Thornqvist nods when asked about that 2009 anomaly. 


“Even though we were decimated with mistakes and injuries, we established a work ethic and a mentality in ‘09 that fortunately stuck with us,” he said. “We had to work hard. We had to work smart. We had to play with injuries just to field a team. That sense of urgency and hard-nosed, come-to-practice-everyday attitude stayed with us ever since. And it’s largely because of Joanna. She’s been the catalyst.” 


No one who follows Florida women’s tennis will forget how Georgia, ranked second in the country, came to Scott Linder Stadium to face a Gators squad with those four lone scholarship players and a collection of walk-ons. Despite the odds, UF’s foursome -- Mather included -- upset the Bulldogs 4-3 to keep what has now become the nation’s longest home winning streak alive; a run that stands at 105 straight today. 

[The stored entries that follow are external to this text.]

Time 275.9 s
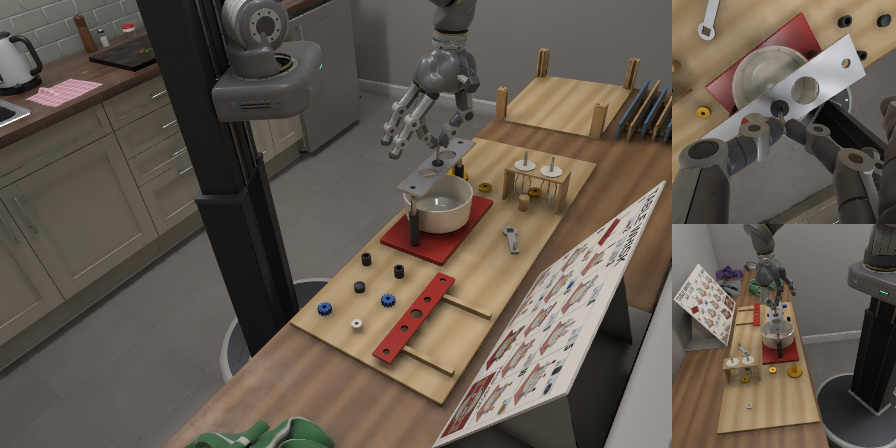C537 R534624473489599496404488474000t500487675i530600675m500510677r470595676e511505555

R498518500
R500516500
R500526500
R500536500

“I actually have some of the greatest memories from that year,” Mather said. “Every win was such a big deal for us. And beating Georgia will be in my mind forever. It’s not as great a win as winning the national championship, but we were so happy.”


Basically, Mather has been happy ever since. Make that ecstatic.  

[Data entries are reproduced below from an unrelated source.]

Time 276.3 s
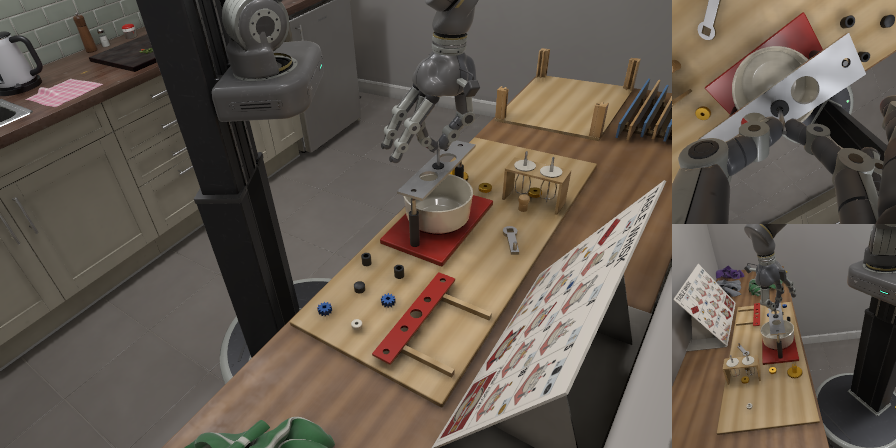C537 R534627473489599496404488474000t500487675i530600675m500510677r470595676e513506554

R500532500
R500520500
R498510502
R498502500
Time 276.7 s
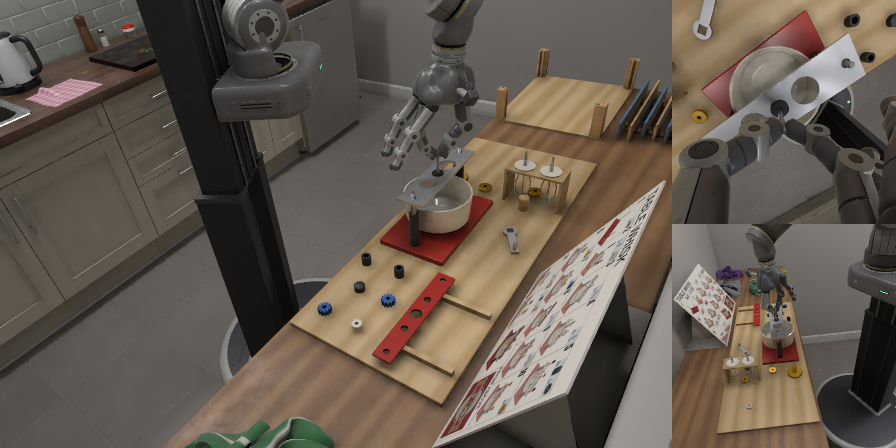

She’s been a key cog in a program that is 78-5 over the last three seasons and has hoisted a U-Haul full of hardware. Individually, Mather is 59-13 in dual-match singles, including 30-4 in the SEC and 10-0 this season while playing at mostly the No. 3 spot. On the doubles court, Mather has won 103 matches, the 10th most in program history, with an 80-13 record in dual-match doubles and 18-1 mark this year. Off the court she was named to the SEC women’s tennis Community Service Team.

Mather is the leader of this team, but not with her words. She’s all about actions. 

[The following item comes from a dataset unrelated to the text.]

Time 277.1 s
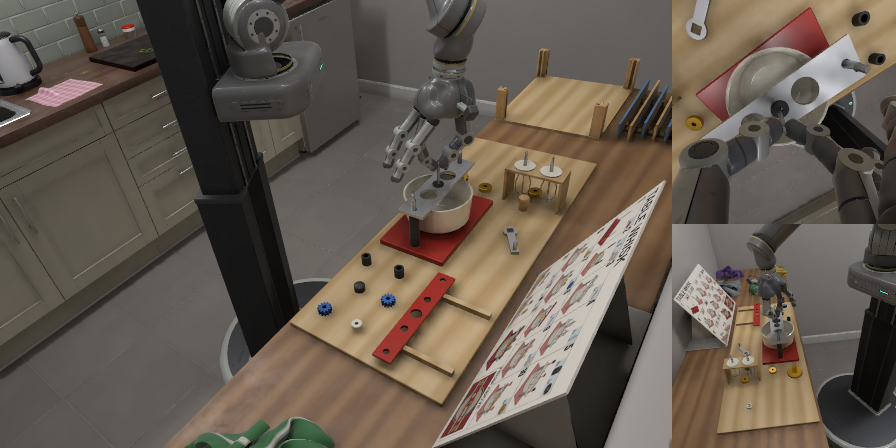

“She is the nicest person and works so hard, and that’s where her leadership shows,” said junior Allie Will, who enters postseason as the nation’s No. 1-ranked singles player and half of the nation’s No. 1 doubles team along with sophomore Sofie Oyen. “It’s shows in fitness. It shows when she makes sure we stretch. Roland always says it comes down to the little things and Jo is on top of us to make sure we’re doing what we’re supposed to do to be successful.” 


Mather, who will graduate next month with a degree in management, and her teammates, all of whom are back from the 2011 championship squad, obviously knows the drill.


“I think they were like, ‘That was cool, but now we want to do it again.’ That’s where all their heads are right now,” Thornqvist said. “We’ve worked really hard this spring --  really hard -- because our are minds were right from the beginning. It’s a great group of players here. The attitude, the friendship, the unselfishness ... all of it.” 


Time to tee it up. 


The goal, again and always, is breaking par. 


“It’s hard to believe how far we’ve come. It almost feels like a dream, but I’ve loved every moment; the highs and the lows,” Mather said, breaking into a smile. “Good times then, good times now.”